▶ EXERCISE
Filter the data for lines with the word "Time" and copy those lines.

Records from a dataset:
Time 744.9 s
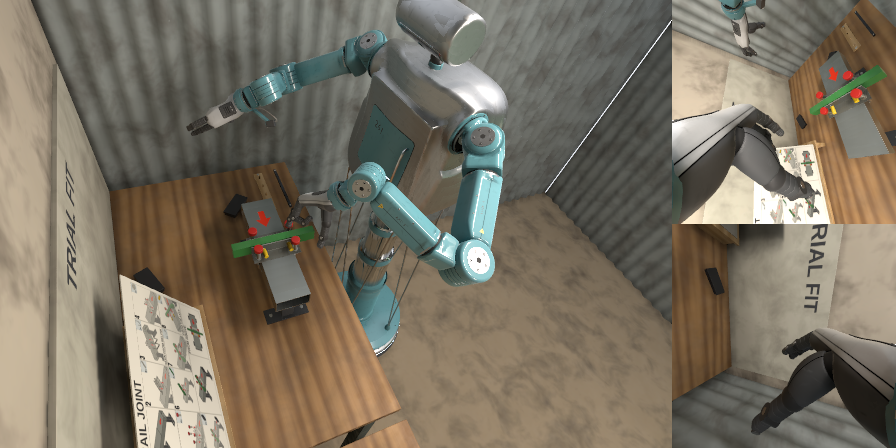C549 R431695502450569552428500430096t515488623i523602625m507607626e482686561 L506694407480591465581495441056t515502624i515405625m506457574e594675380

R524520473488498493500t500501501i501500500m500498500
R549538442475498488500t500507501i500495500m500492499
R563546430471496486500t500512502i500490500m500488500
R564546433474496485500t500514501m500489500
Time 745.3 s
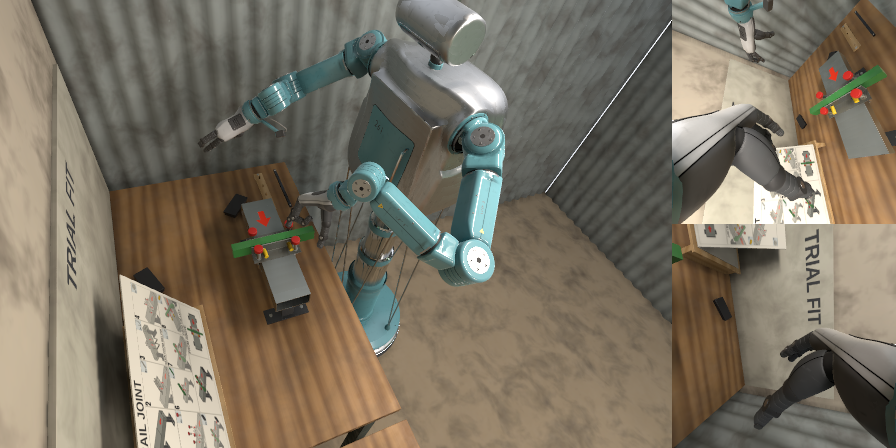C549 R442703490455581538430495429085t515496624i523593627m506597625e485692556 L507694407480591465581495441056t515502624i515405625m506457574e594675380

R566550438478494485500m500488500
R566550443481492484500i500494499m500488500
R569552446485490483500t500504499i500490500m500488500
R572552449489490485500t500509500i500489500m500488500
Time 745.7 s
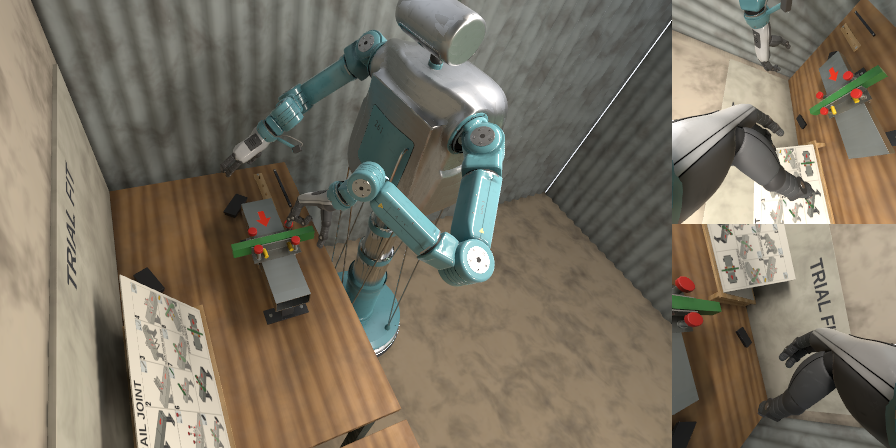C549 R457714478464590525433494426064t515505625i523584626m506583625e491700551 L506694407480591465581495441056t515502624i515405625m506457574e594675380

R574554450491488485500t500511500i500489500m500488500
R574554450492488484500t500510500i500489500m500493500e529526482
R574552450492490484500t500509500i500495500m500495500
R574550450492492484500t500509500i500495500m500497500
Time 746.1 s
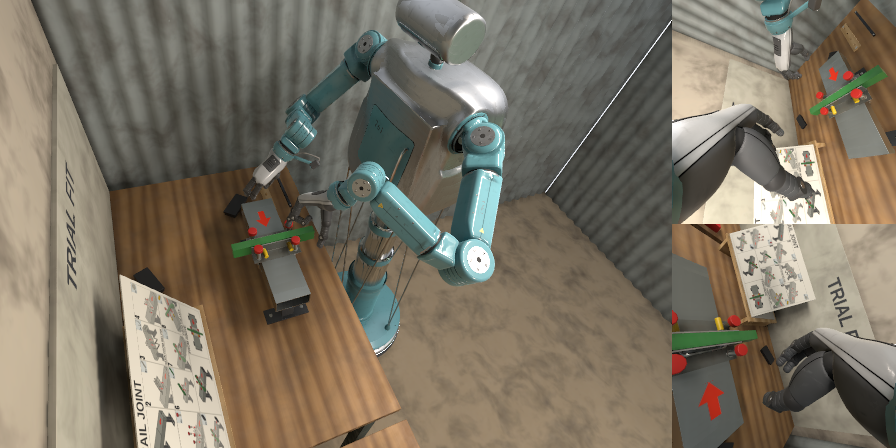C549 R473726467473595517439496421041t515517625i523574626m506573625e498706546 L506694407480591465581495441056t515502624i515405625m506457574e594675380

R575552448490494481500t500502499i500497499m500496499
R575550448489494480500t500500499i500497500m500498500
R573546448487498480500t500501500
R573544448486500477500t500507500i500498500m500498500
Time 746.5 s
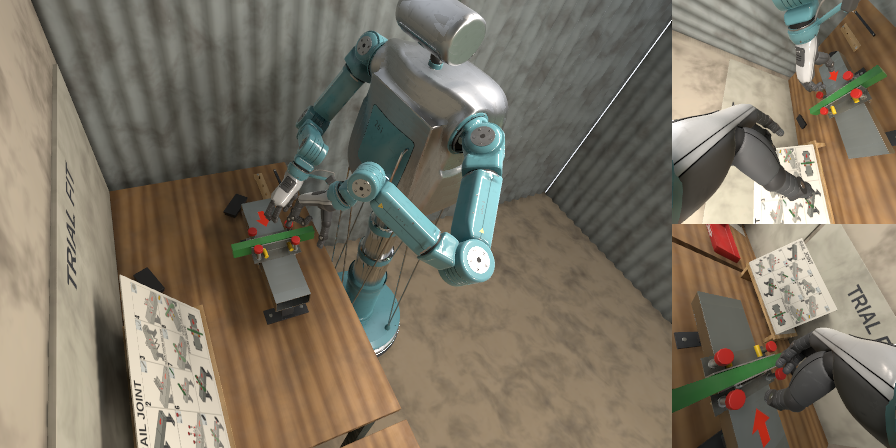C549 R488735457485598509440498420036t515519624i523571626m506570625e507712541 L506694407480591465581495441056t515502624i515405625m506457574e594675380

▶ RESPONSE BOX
Time 744.9 s
Time 745.3 s
Time 745.7 s
Time 746.1 s
Time 746.5 s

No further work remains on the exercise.